We’re not subsidized as much as U.S. farmers,”
he says, referring to the difficulties of surviving episodes
like the beef ban. He cites some surprising statistics comparing
farm subsidies in the EU., U.S. and Canada. Some checking
verifies his figures. Economists have a statistic called the
Producer Support Estimate, which is the average percentage
of a farm’s receipts that subsidies make up. For grains
and oilseeds the PSE is 12% for Canada, 35% for the U.S. and
53% for the EU. U.S. farms are subsidized nearly 200% more
than Canadian farms. This is somewhat surprising given that
Canada is known for its liberal federal spending on programs
for its citizens. Obviously this does not apply to farmers.

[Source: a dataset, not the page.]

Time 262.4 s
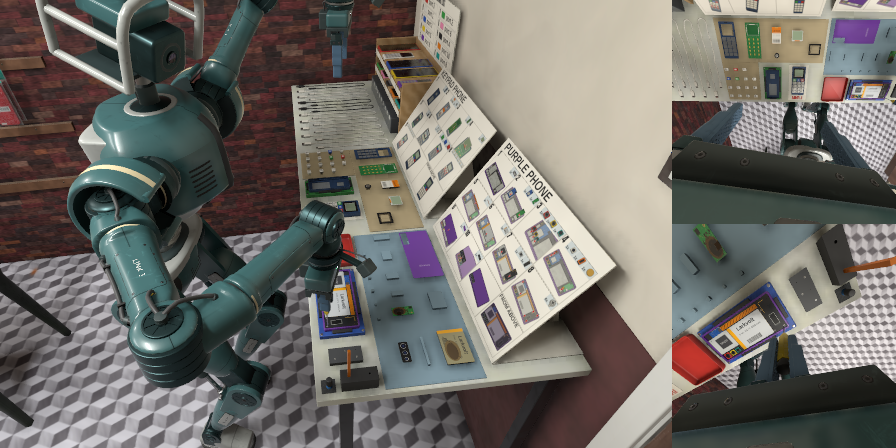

Ken spreads the manure onto his crop fields, but can only
do that in the fields near the cattle. He’s trying to
diversify the locations of the cattle to get them to fields
farther out, by transporting the feed out to them. “But
in winter, when it gets down to 20 below (Celsius) and stormy,
it’s not easy or smart to be driving out there all the
time,” says Ken. He also bales hay for sale.
Ken’s yields are commonly 50%-66% of the conventional
yields in the area, which means 20 to 25 bushels per acre
of wheat, and 40 to 50 of barley. Price premiums consistently
reflect the yield differences – in the 50-100% range.
There is a plethora of market channels for organic grains,
and who Ken sells to depends on who is paying what. “There’s
not much grower-buyer loyalty in the organic grain market,”
says Ken, “It’s best to diversify your buyers
anyway, so I generally don’t sell to the same outfit
two years in a row.”
As I drive west from the Bodera farm, I can’t help
but reflect that the Boderas, all three generations of them,
are the heart and soul of the North American breadbasket,
as well as its future – farming sustainably, on the
free market, and liking it.

The Have a Nice Day motel, near
Moosemin, Saskatchewan, where the author stayed.